B. an invoice from a supplier.
Over the past year, a firm decreased its current assets and increased its current liabilities. As a result, the firm’s net working capital:
A. had to increase.
B. had to decrease.
C. remained constant.
D. could have either increased, decreased, or remained constant.
E. was unaffected as the changes occurred in the firm’s current accounts.
B. had to decrease.
Net working capital increases when:
A. fixed assets are purchased for cash. B. inventory is purchased on credit. C. inventory is sold at cost. D. a credit customer pays for his or her purchase. E. inventory is sold at a profit.
E. inventory is sold at a profit.
Shareholders’ equity is equal to:
A. total assets plus total liabilities.
B. net fixed assets minus total liabilities.
C. net fixed assets minus long-term debt plus net working capital.
D. net working capital plus total assets.
E. total assets minus net working capital.
C. net fixed assets minus long-term debt plus net working capital.
Paid-in surplus is classified as:
A. owners’ equity. B. net working capital. C. a current asset. D. a cash expense. E. long-term debt.
A. owners’ equity.
Shareholders’ equity is best defined as:
A. the residual value of a firm. B. positive net working capital. C. the net liquidity of a firm. D. cash inflows minus cash outflows. E. the cumulative profits of a firm over time.
A. the residual value of a firm.
All else held constant, the book value of owners’ equity will decrease when:
A. the market value of inventory increases.
B. dividends exceed net income for a period.
C. cash is used to pay an accounts payable.
D. a long-term debt is repaid.
E. taxable income increases.
B. dividends exceed net income for a period.
Net working capital decreases when:
A. a new 3-year loan is obtained with the proceeds used to purchase inventory.
B. a credit customer pays his or her bill in full.
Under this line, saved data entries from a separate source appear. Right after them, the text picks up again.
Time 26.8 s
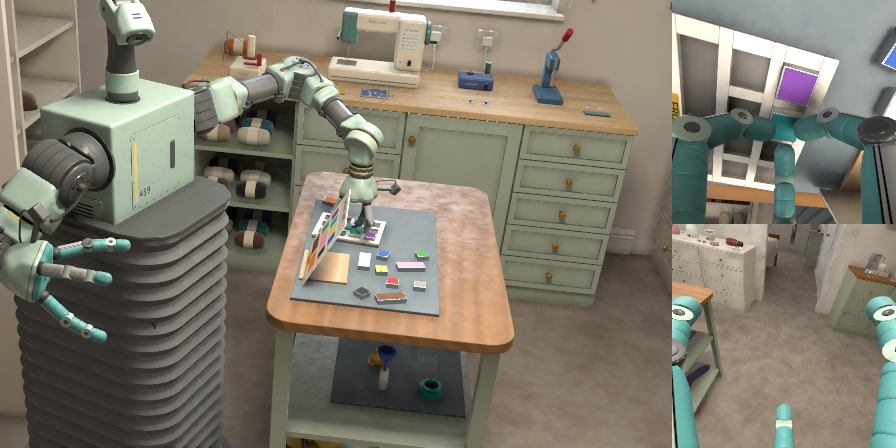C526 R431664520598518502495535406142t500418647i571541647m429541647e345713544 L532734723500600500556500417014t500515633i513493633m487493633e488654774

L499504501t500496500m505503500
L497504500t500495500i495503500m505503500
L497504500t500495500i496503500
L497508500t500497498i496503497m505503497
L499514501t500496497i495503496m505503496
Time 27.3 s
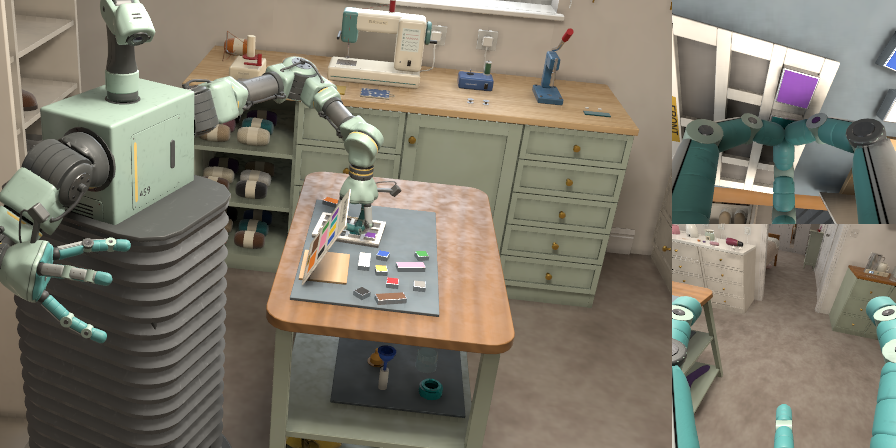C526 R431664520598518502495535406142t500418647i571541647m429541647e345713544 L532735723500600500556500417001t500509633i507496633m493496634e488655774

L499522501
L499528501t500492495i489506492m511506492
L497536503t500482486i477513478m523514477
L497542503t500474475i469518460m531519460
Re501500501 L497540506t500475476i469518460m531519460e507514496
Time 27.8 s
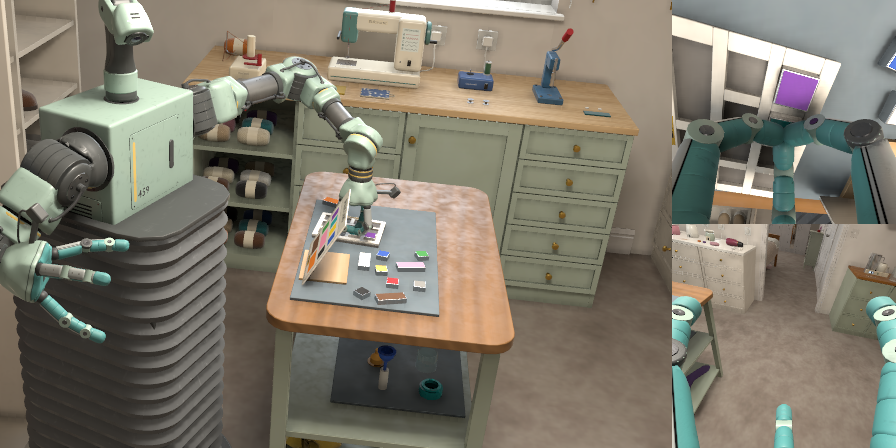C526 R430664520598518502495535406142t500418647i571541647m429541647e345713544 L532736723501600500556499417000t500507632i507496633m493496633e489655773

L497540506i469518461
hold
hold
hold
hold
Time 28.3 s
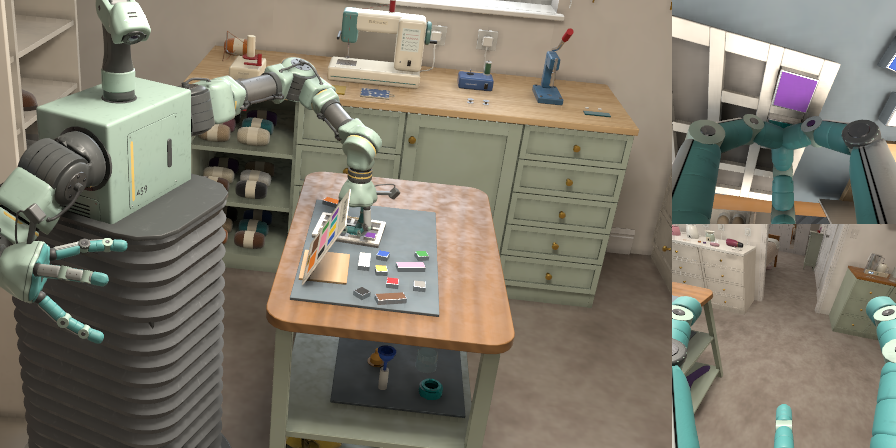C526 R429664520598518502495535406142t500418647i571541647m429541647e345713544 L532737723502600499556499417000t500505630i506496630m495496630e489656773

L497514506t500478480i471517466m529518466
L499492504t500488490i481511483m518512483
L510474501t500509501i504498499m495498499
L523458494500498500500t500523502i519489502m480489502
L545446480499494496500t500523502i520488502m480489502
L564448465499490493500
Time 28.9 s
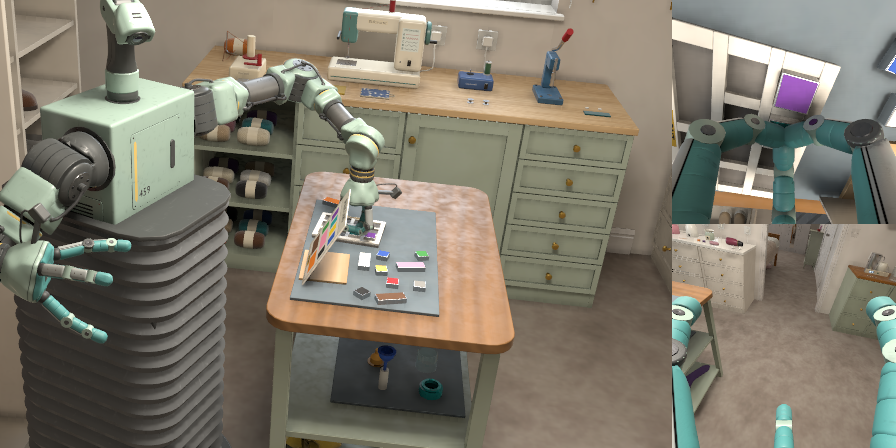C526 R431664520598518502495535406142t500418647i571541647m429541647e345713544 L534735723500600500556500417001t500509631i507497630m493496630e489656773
C. depreciation increases.
D. a long-term debt is used to finance a fixed asset purchase.
E. a dividend is paid to current shareholders.
E. a dividend is paid to current shareholders.
A firm’s liquidity level decreases when:
A. inventory is purchased with cash. B. inventory is sold on credit. C. inventory is sold for cash. D. an account receivable is collected. E. proceeds from a long-term loan are received.
A. inventory is purchased with cash.
Highly liquid assets:
A. increase the probability a firm will face financial distress.
B. appear on the right side of a balance sheet.
C. generally produce a high rate of return.
D. can be sold quickly at close to full value.
E. include all intangible assets.
D. can be sold quickly at close to full value.
Financial leverage:
A. increases as the net working capital increases.
B. is equal to the market value of a firm divided by the firm’s book value.
C. is inversely related to the level of debt.
D. is the ratio of a firm’s revenues to its fixed expenses.
E. increases the potential return to the stockholders.
E. increases the potential return to the stockholders.